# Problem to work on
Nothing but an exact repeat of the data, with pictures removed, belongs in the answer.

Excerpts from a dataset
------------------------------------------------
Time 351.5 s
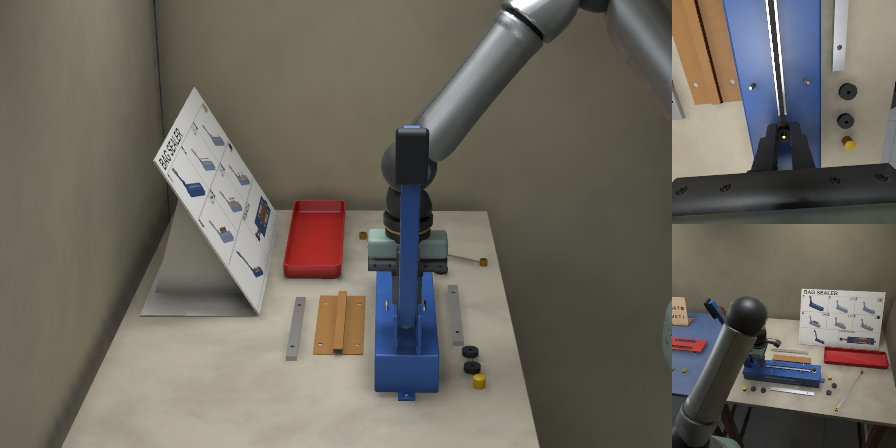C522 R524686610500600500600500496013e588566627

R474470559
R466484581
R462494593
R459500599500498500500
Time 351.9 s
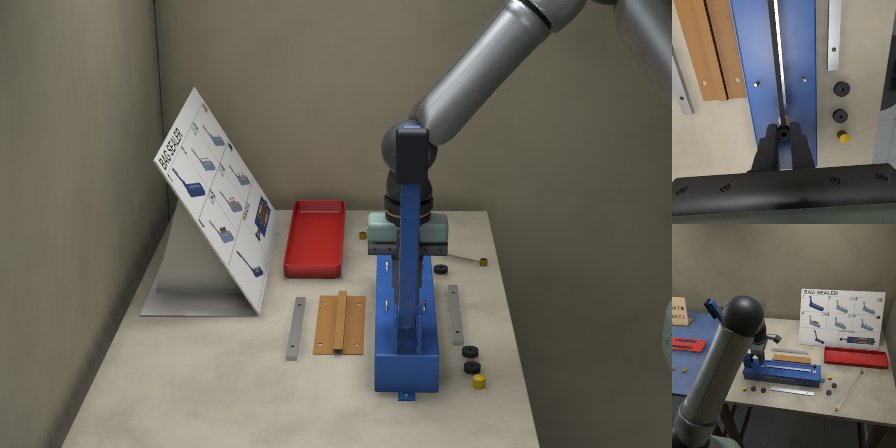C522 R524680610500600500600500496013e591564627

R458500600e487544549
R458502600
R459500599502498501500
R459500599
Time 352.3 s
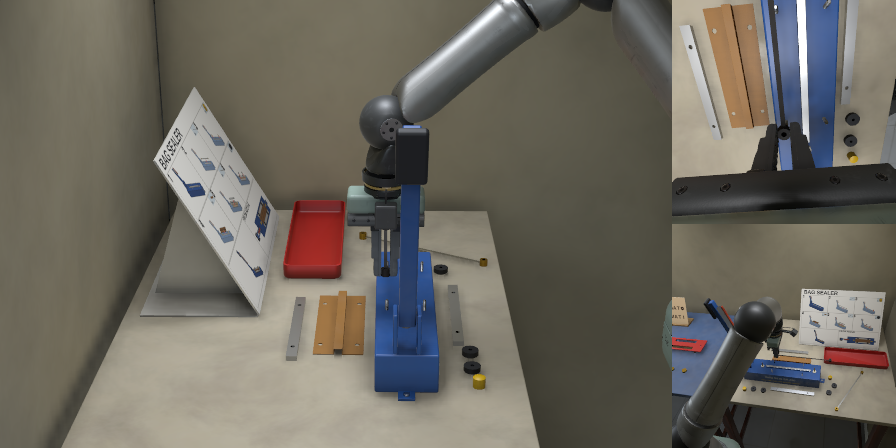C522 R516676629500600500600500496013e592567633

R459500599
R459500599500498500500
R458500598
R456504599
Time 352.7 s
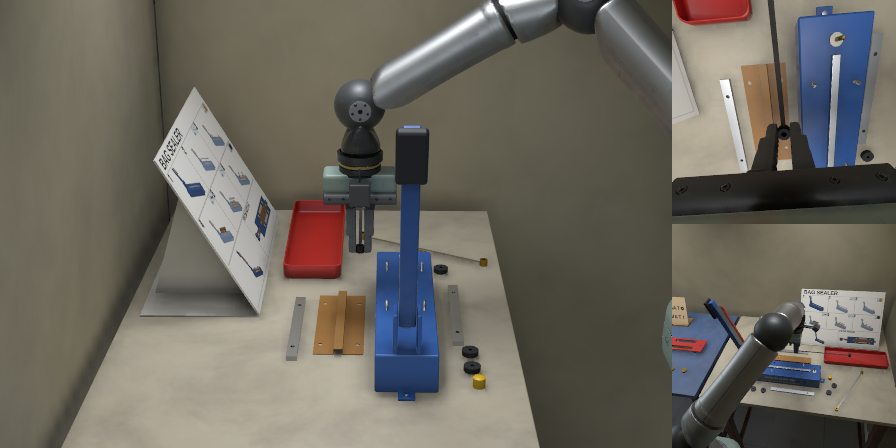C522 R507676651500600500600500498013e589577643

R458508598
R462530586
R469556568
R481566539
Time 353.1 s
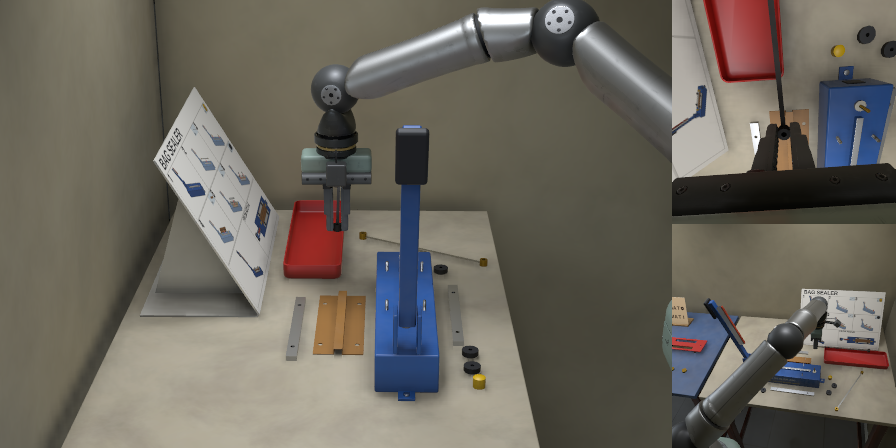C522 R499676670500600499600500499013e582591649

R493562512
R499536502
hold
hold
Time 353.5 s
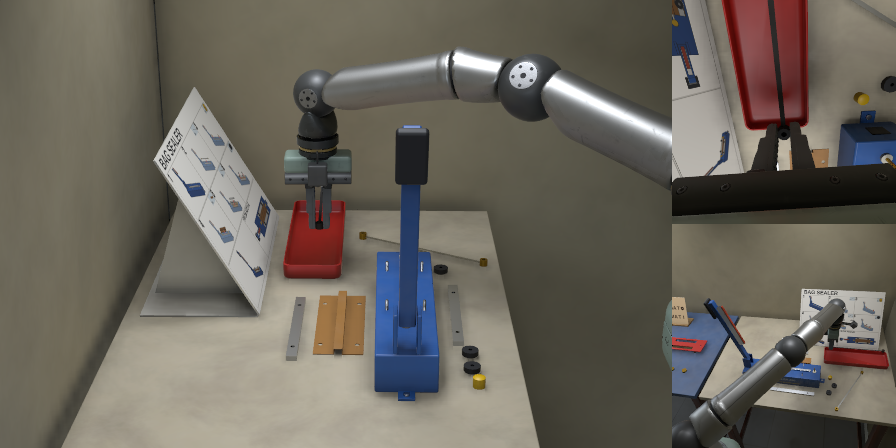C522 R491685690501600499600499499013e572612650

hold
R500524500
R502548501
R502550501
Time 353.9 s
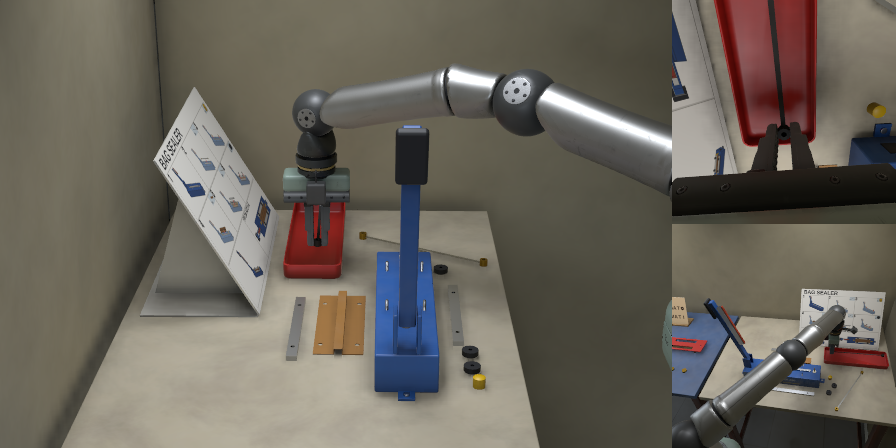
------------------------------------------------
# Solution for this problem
Time 351.5 s
C522 R524686610500600500600500496013e588566627

R474470559
R466484581
R462494593
R459500599500498500500
Time 351.9 s
C522 R524680610500600500600500496013e591564627

R458500600e487544549
R458502600
R459500599502498501500
R459500599
Time 352.3 s
C522 R516676629500600500600500496013e592567633

R459500599
R459500599500498500500
R458500598
R456504599
Time 352.7 s
C522 R507676651500600500600500498013e589577643

R458508598
R462530586
R469556568
R481566539
Time 353.1 s
C522 R499676670500600499600500499013e582591649

R493562512
R499536502
hold
hold
Time 353.5 s
C522 R491685690501600499600499499013e572612650

hold
R500524500
R502548501
R502550501
Time 353.9 s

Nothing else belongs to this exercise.